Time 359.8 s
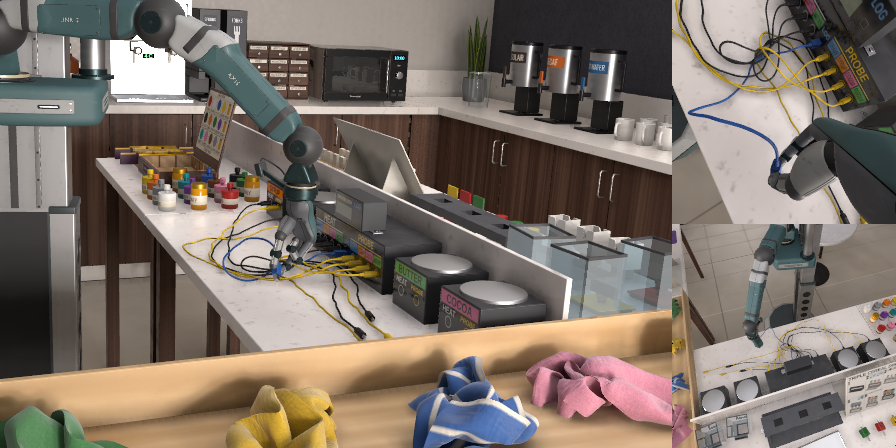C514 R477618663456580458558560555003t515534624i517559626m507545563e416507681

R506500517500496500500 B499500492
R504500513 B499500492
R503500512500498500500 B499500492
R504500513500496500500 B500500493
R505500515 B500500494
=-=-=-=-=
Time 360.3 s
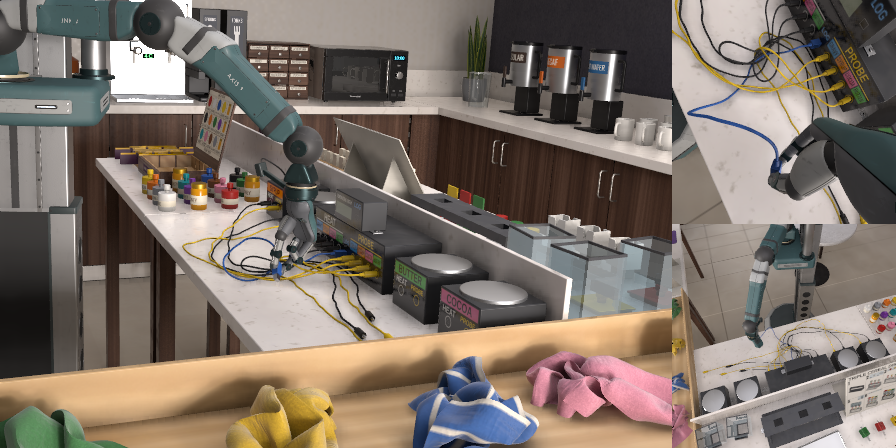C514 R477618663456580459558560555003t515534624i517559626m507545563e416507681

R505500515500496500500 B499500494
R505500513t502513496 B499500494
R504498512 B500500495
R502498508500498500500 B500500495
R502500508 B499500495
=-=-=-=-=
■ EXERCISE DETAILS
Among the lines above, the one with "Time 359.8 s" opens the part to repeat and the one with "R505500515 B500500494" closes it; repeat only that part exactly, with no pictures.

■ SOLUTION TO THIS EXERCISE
Time 359.8 s
C514 R477618663456580458558560555003t515534624i517559626m507545563e416507681

R506500517500496500500 B499500492
R504500513 B499500492
R503500512500498500500 B499500492
R504500513500496500500 B500500493
R505500515 B500500494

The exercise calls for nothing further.